MolhadoRef aims to change this, by making the version control system become refactoring aware. Currently MolhadoRef exists in ‘research project’ form as an Eclipse plugin, and is part of Mr Dig’s PhD thesis work. (By ‘research form’, I think he means not ready for prime time. For example, in his demo, when you checked changes in, there was no support for a commit message.) There are plans to release it as an open source project, but it is currently not so available. MolhadoRef is based on Molhado, which is an SCM system with support for OO software, on the backend, and Eclipse and a refactoring engine on the front end.

Basically, MolhadoRef can handle API level merging, where ‘API level’ means any member declarations. It also supports normal text edits in the same manner as CVS or SVN. It also tracks compile time as well as runtime merge conflicts.

On checkin, it follows the following algorithm:

  1. Detect API change operations, using a 3 way comparison. They are also tracked with tools such as Catchup or RefactoringCrawler
  2. Detect and resolve conflicts. It attempts to do so in an automated fashion, but sometimes requires user input.
  3. Undo refactorings. Sometimes this is not entirely possible, but if it fails, MolhadoRef is intelligent enough to fall back to a text merge.
  4. Merge text changes. This happens on a method level, not on a file level.
  5. Replay refactorings. This can be hard, because you need to serialize what may have been two parallel series of refactorings. He went into some things I didn’t understand right here, including using graph theory to reorder the refactoring, or making a refactoring into an enhanced refactoring (which not only changes code, but future refactorings in the chain).

Mr Dig conducted a case study and an experiment to prove the effectiveness of MolhadoRef. In the case study, he and a partner developed MolhadoRef separately for 3 weeks, and then merged the changes using both MolhadoRef and CVS. With 1267 lines of changed code, CVS had 36 conflicts, 41 compile errors, 7 runtime errors (determined by unit test coverage), and it took 105 minutes (including human time) to merge the two trees. In contrast, MolhadoRef had 1 conflict, 0 compile and runtime errors, and it took 1 minute to merge. Pretty impressive.

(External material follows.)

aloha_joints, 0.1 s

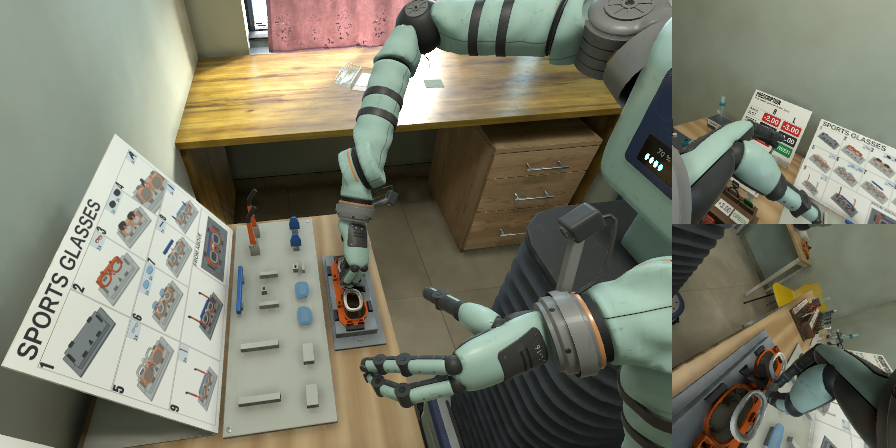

The experiment was to split 10 students (fairly experienced with Eclipse and java) into two groups. Each group had a common task. At the end, the changes made by each person in the first group were merged with the changes made by each person in the second group, producing 25 merge sessions. Using these episodes, using MolhadoRef led to 3.6 times fewer conflicts, 11.6 times fewer compiler errors, and 1.5 fewer runtime errors. In addition, the time to merge was 3.5 times faster with MolhadoRef.

The larger picture that Mr Dig is pursuing is to perform automated upgrades of component based applications (pdf). If you’ve ever upgraded from one version of a java web framework to another, you’ll know how painful it can be, especially if the API has changed. According to Mr Dig, 80% of the API changes in 5 projects he’s examined so far (4 open source, 1 proprietary) were due to refactorings. He told us why MolhadoRef fits into this picture, but I didn’t note it. Bummer.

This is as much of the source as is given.